A board member introduced the GUIDE (Guiding an Improved Dementia Experience) program as a new service covered under Medicare designed to help caregivers of people with memory changes. The presenter explained the program's structure: an initial eligibility check using Medicare Parts A and B and verification of memory changes, an in-home assessment performed by a nurse or care manager, and then access to respite and care-navigation services.
The meeting summarized benefits: roughly $2,500 a year in respite funds (translated in the briefing to about nineteen 4-hour visits per year), live eligibility checks through a CMS participant platform (Crosby Health) and ongoing monthly contact with a care navigator plus 24/7 access to a medical team. The presenter noted that Medicare Advantage plans do not qualify and that people in skilled nursing or on hospice are excluded.
Best of Care was identified in the meeting as a local organization that can run eligibility checks directly and provide in-person follow-up; attendees were told there is an email contact (guide@bestofcareinc.com) and that an 1-800 entry phone number was cited during the discussion for immediate use. One board member read a number during the meeting as "803105800" when discussing a point of entry; others urged staff to re-circulate the correct entry points and contact details to ensure straightforward access for island residents.

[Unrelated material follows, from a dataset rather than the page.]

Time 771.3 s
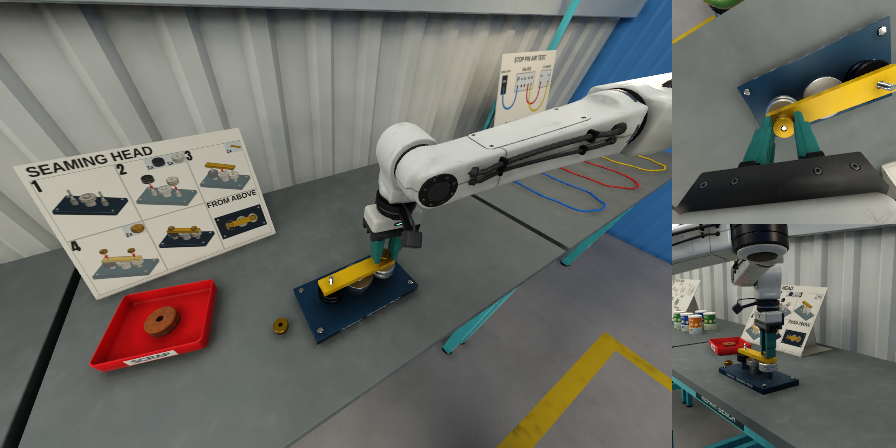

Board members asked whether eligibility checks and care navigators are physically local; presenters said care managers and nurses are available on Nantucket for in-home follow-ups while some remote staff will perform the eligibility checks. The board asked staff to re-circulate entry contacts and to clarify whether elder services or Best of Care should be the first call for residents seeking enrollment.
The board concluded by agreeing to follow up offline to confirm the single best entry point (phone and email) and to distribute clear instructions to the community.